The monitoring strategy described here incorporates logic-driven classifications (Type I/II/III) based on kinetic divergence (ΔC, ΔT), cytokine polarization (e.g., IFN-γ/IL-10), and apoptosis-associated biomarkers, producing standardized dossiers for immunotherapeutic documentation. Its design ensures traceability, compatibility with CTD Module 5.3, and adaptability to diverse clinical environments [79].

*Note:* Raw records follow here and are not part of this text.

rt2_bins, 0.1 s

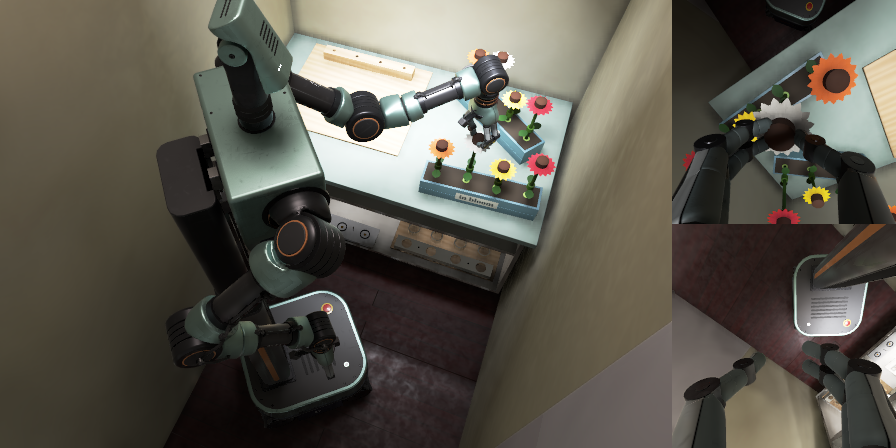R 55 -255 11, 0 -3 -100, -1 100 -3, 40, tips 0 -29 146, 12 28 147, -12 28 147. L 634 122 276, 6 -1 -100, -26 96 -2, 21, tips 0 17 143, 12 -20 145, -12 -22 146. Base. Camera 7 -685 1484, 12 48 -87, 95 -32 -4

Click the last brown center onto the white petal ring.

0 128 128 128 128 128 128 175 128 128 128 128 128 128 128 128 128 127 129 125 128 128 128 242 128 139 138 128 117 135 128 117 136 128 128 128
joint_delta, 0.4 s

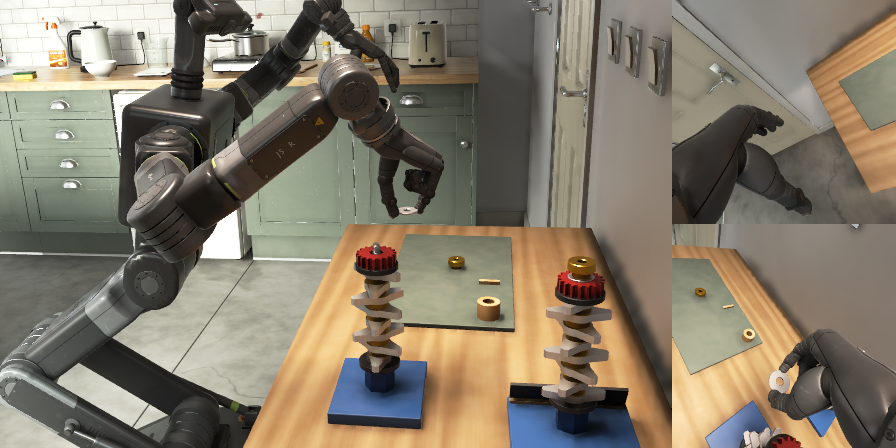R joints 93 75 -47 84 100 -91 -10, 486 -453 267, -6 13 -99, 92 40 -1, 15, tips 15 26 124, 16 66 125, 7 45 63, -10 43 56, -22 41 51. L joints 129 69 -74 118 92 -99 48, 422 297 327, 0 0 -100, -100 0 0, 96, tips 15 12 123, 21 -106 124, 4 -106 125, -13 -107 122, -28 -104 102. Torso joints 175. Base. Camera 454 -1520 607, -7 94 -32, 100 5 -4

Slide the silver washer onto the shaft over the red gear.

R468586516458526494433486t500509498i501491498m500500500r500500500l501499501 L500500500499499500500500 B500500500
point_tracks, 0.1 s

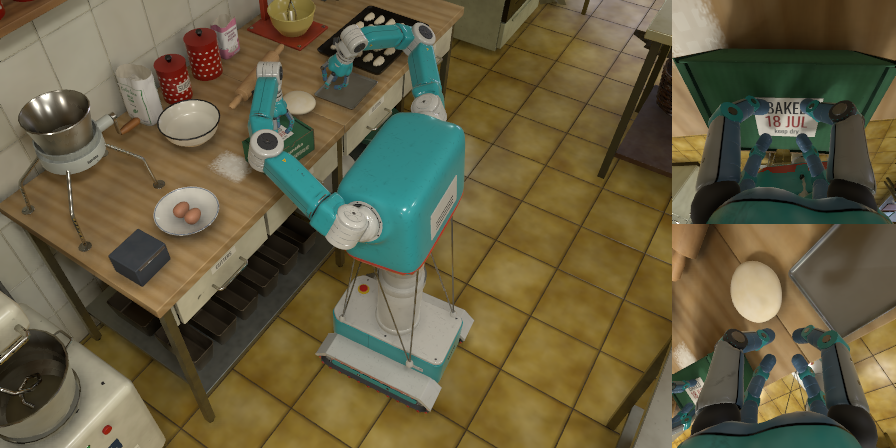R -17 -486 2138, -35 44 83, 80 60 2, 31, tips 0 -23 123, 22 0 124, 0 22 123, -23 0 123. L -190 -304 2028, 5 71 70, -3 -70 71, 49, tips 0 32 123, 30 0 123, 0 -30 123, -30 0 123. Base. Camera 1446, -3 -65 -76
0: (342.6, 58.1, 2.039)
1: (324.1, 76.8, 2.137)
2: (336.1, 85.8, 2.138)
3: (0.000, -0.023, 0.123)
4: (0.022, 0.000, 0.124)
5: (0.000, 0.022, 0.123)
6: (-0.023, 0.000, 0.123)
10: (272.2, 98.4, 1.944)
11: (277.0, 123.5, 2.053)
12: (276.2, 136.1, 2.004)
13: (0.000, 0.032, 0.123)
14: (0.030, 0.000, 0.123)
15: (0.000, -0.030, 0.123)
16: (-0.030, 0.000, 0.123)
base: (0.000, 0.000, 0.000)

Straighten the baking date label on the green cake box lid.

A key innovation of this protocol lies in its accessibility for non-molecular oncologists, allowing immune monitoring to be conducted without requiring advanced genomic or transcriptomic analysis. As precision oncology expands, the integration of multidimensional immune profiling into everyday practice is critical for tailoring therapy to the patient’s dynamic immune response.

Table 6 summarizes the Th1/Th2/Th17 polarization profiles observed in DEX-based immunomonitoring. Understanding these trends is essential for clinical decision-making, especially in immunotherapy contexts where polarization imbalances can compromise treatment efficacy or trigger adverse events [80].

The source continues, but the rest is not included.